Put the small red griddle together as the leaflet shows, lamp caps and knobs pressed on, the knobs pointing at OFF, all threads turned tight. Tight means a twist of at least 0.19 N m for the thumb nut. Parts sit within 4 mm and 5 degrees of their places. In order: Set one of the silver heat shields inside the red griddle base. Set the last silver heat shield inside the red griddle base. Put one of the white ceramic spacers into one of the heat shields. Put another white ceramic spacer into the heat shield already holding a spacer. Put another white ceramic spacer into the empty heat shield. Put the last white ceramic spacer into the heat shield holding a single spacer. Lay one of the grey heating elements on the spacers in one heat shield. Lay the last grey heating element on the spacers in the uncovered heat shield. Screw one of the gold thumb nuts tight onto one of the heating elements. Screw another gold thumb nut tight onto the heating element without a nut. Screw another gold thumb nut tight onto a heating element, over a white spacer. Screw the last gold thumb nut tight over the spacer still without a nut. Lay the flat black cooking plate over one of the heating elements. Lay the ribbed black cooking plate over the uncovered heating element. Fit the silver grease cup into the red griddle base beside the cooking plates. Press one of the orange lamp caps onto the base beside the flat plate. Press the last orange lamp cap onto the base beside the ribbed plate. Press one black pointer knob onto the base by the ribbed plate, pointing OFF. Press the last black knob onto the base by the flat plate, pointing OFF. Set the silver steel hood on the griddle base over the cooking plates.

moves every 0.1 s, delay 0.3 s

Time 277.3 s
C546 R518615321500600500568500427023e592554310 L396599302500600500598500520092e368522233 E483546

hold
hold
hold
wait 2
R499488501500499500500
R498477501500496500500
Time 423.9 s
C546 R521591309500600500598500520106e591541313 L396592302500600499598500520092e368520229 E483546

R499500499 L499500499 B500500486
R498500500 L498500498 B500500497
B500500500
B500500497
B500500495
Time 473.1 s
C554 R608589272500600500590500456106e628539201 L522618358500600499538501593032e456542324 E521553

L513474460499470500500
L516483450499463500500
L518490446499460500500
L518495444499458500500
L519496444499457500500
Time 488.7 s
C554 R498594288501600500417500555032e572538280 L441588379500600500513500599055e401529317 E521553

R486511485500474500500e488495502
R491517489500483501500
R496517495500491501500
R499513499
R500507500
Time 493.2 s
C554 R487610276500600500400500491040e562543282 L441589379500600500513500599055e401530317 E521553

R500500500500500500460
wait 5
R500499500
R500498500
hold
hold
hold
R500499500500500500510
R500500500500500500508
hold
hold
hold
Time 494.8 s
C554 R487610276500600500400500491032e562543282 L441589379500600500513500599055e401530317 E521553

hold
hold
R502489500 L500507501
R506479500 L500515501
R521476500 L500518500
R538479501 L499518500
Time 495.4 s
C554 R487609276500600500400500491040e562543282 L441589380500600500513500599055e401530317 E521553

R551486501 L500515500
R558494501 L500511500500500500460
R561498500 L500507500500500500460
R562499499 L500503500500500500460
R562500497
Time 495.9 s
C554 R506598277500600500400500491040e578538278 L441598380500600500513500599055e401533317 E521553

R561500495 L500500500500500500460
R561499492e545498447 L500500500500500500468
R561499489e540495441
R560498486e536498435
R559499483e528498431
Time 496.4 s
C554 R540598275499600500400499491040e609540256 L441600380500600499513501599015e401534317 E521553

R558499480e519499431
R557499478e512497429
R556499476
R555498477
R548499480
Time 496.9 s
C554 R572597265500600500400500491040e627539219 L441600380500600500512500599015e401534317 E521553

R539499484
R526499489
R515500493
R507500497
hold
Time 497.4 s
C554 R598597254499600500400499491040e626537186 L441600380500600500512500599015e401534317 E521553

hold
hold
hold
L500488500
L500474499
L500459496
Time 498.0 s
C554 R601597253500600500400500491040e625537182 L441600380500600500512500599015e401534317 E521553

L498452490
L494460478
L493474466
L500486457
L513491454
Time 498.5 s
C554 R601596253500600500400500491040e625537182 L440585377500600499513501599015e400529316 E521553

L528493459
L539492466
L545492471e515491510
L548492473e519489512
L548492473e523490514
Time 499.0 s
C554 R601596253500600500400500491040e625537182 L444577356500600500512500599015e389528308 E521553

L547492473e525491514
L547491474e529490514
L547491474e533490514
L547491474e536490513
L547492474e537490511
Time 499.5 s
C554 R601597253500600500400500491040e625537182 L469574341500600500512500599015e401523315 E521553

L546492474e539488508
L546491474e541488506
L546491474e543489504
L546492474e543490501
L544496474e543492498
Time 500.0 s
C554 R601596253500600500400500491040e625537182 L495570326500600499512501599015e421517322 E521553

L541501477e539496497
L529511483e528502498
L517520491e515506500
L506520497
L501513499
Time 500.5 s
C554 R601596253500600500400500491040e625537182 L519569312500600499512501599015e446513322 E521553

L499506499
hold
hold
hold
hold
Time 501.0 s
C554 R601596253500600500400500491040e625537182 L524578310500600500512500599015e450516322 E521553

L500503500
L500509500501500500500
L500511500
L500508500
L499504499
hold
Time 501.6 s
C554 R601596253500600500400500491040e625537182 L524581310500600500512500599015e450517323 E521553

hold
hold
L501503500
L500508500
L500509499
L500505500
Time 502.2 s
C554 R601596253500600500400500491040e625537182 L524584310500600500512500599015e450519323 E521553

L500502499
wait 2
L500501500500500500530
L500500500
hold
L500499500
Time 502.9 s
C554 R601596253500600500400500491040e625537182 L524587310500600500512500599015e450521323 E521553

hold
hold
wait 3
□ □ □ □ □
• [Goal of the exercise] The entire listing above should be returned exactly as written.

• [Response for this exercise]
Put the small red griddle together as the leaflet shows, lamp caps and knobs pressed on, the knobs pointing at OFF, all threads turned tight. Tight means a twist of at least 0.19 N m for the thumb nut. Parts sit within 4 mm and 5 degrees of their places. In order: Set one of the silver heat shields inside the red griddle base. Set the last silver heat shield inside the red griddle base. Put one of the white ceramic spacers into one of the heat shields. Put another white ceramic spacer into the heat shield already holding a spacer. Put another white ceramic spacer into the empty heat shield. Put the last white ceramic spacer into the heat shield holding a single spacer. Lay one of the grey heating elements on the spacers in one heat shield. Lay the last grey heating element on the spacers in the uncovered heat shield. Screw one of the gold thumb nuts tight onto one of the heating elements. Screw another gold thumb nut tight onto the heating element without a nut. Screw another gold thumb nut tight onto a heating element, over a white spacer. Screw the last gold thumb nut tight over the spacer still without a nut. Lay the flat black cooking plate over one of the heating elements. Lay the ribbed black cooking plate over the uncovered heating element. Fit the silver grease cup into the red griddle base beside the cooking plates. Press one of the orange lamp caps onto the base beside the flat plate. Press the last orange lamp cap onto the base beside the ribbed plate. Press one black pointer knob onto the base by the ribbed plate, pointing OFF. Press the last black knob onto the base by the flat plate, pointing OFF. Set the silver steel hood on the griddle base over the cooking plates.

moves every 0.1 s, delay 0.3 s

Time 277.3 s
C546 R518615321500600500568500427023e592554310 L396599302500600500598500520092e368522233 E483546

hold
hold
hold
wait 2
R499488501500499500500
R498477501500496500500
Time 423.9 s
C546 R521591309500600500598500520106e591541313 L396592302500600499598500520092e368520229 E483546

R499500499 L499500499 B500500486
R498500500 L498500498 B500500497
B500500500
B500500497
B500500495
Time 473.1 s
C554 R608589272500600500590500456106e628539201 L522618358500600499538501593032e456542324 E521553

L513474460499470500500
L516483450499463500500
L518490446499460500500
L518495444499458500500
L519496444499457500500
Time 488.7 s
C554 R498594288501600500417500555032e572538280 L441588379500600500513500599055e401529317 E521553

R486511485500474500500e488495502
R491517489500483501500
R496517495500491501500
R499513499
R500507500
Time 493.2 s
C554 R487610276500600500400500491040e562543282 L441589379500600500513500599055e401530317 E521553

R500500500500500500460
wait 5
R500499500
R500498500
hold
hold
hold
R500499500500500500510
R500500500500500500508
hold
hold
hold
Time 494.8 s
C554 R487610276500600500400500491032e562543282 L441589379500600500513500599055e401530317 E521553

hold
hold
R502489500 L500507501
R506479500 L500515501
R521476500 L500518500
R538479501 L499518500
Time 495.4 s
C554 R487609276500600500400500491040e562543282 L441589380500600500513500599055e401530317 E521553

R551486501 L500515500
R558494501 L500511500500500500460
R561498500 L500507500500500500460
R562499499 L500503500500500500460
R562500497
Time 495.9 s
C554 R506598277500600500400500491040e578538278 L441598380500600500513500599055e401533317 E521553

R561500495 L500500500500500500460
R561499492e545498447 L500500500500500500468
R561499489e540495441
R560498486e536498435
R559499483e528498431
Time 496.4 s
C554 R540598275499600500400499491040e609540256 L441600380500600499513501599015e401534317 E521553

R558499480e519499431
R557499478e512497429
R556499476
R555498477
R548499480
Time 496.9 s
C554 R572597265500600500400500491040e627539219 L441600380500600500512500599015e401534317 E521553

R539499484
R526499489
R515500493
R507500497
hold
Time 497.4 s
C554 R598597254499600500400499491040e626537186 L441600380500600500512500599015e401534317 E521553

hold
hold
hold
L500488500
L500474499
L500459496
Time 498.0 s
C554 R601597253500600500400500491040e625537182 L441600380500600500512500599015e401534317 E521553

L498452490
L494460478
L493474466
L500486457
L513491454
Time 498.5 s
C554 R601596253500600500400500491040e625537182 L440585377500600499513501599015e400529316 E521553

L528493459
L539492466
L545492471e515491510
L548492473e519489512
L548492473e523490514
Time 499.0 s
C554 R601596253500600500400500491040e625537182 L444577356500600500512500599015e389528308 E521553

L547492473e525491514
L547491474e529490514
L547491474e533490514
L547491474e536490513
L547492474e537490511
Time 499.5 s
C554 R601597253500600500400500491040e625537182 L469574341500600500512500599015e401523315 E521553

L546492474e539488508
L546491474e541488506
L546491474e543489504
L546492474e543490501
L544496474e543492498
Time 500.0 s
C554 R601596253500600500400500491040e625537182 L495570326500600499512501599015e421517322 E521553

L541501477e539496497
L529511483e528502498
L517520491e515506500
L506520497
L501513499
Time 500.5 s
C554 R601596253500600500400500491040e625537182 L519569312500600499512501599015e446513322 E521553

L499506499
hold
hold
hold
hold
Time 501.0 s
C554 R601596253500600500400500491040e625537182 L524578310500600500512500599015e450516322 E521553

L500503500
L500509500501500500500
L500511500
L500508500
L499504499
hold
Time 501.6 s
C554 R601596253500600500400500491040e625537182 L524581310500600500512500599015e450517323 E521553

hold
hold
L501503500
L500508500
L500509499
L500505500
Time 502.2 s
C554 R601596253500600500400500491040e625537182 L524584310500600500512500599015e450519323 E521553

L500502499
wait 2
L500501500500500500530
L500500500
hold
L500499500
Time 502.9 s
C554 R601596253500600500400500491040e625537182 L524587310500600500512500599015e450521323 E521553

hold
hold
wait 3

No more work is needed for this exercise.